Zynga lowered its guidance for fiscal year EBITDA to $147-162 million -- it had previously seen $180-250 million. It also lowered the outlook for fiscal year bookings to $1.085-1.100 billion from $1.15-1.225 billion. Zynga reported preliminary third quarter revenue of $300-305 million, above the $286.4 million estimate. Zynga also said its preliminary third quarter earnings per share would come in between break-even and a loss of $0.01.
The lowered guidance revision was the second from Zynga this year. Those announcements -- along with a wave of executive departures -- has sent shares sharply lower on the year.
The company had its IPO last December, pricing at $10 per share. Shares then rallied throughout the winter and into the early spring, peaking near $15. However, since then, shares have traded almost exclusively in one direction: Year-to-date, shares are down over 75 percent.
In March, Zynga purchased OMGPOP, which operated in the same industry as Zynga with its title “Draw Something.”
At the time, Draw Something was emerging on the scene with enormous popularity. Seeing an asset it could pair with its other hit titles like FarmVille and Words with Friends, Zynga swooped in to acquire the studio.
Unfortunately for Zynga, the popularity of Draw Something has declined notably throughout the year. Zynga owned up to this trend on Thursday, opting to write-down the acquisition of OMGPOP.
With Zynga shares in a tailspin, it might be prudent to raise the question: is social gaming simply a fad?
To observers of the video game industry, fads are fairly common. Perhaps the most obvious, recent comparison can be drawn from the rise (and rapid decline) of rhythm-based games.
In 2005, Activision (NASDAQ: ATVI) distributed Guitar Hero. The game was unique, allowing players to use a customized guitar controller and play along virtually to popular rock songs. The game was a massive hit, spawning four sequels and a host of copy-cats.
But then in early 2011, despite having generated billions in profits, Activision opted to put the series on a “hiatus.” Likewise, Electronic Arts (NASDAQ: EA) has not published an entry in its own rhythm series -- Rock Band -- since 2010.
Will social gaming befall a similar fate?
Activision and EA were affected very little by the decline of the rhythm genre, as they had a plethora of other titles in other forms of gaming to derive revenues from. Zynga on the other hand remains completely reliant on that sector of gaming.

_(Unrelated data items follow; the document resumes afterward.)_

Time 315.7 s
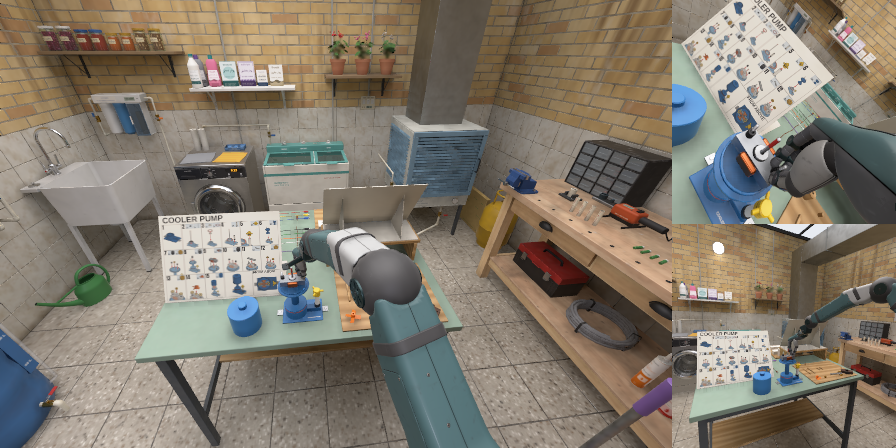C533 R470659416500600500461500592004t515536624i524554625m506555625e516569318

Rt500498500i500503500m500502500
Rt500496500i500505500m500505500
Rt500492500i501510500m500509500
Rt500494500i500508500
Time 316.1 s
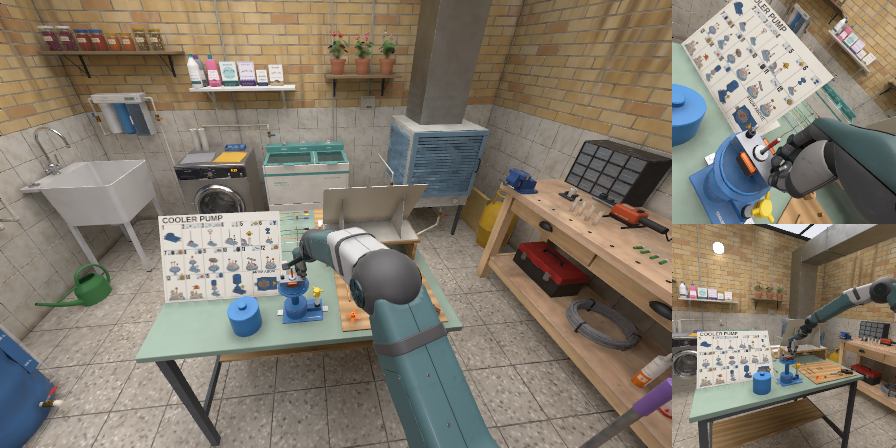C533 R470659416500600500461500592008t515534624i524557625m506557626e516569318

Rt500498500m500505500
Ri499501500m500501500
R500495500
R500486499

Of course, Zynga might be onto this possible secular decline. Perhaps in a move to shift its focus, the company hired Maytal Olsha last month. Giving Olsha's background, it may suggest that Zynga plans to focus more heavily on online gambling.
That could breathe new life into the beaten down stock. But, if the recent trend continues to play out, investors looking to bottom-fish -- even at these levels -- might regret the move.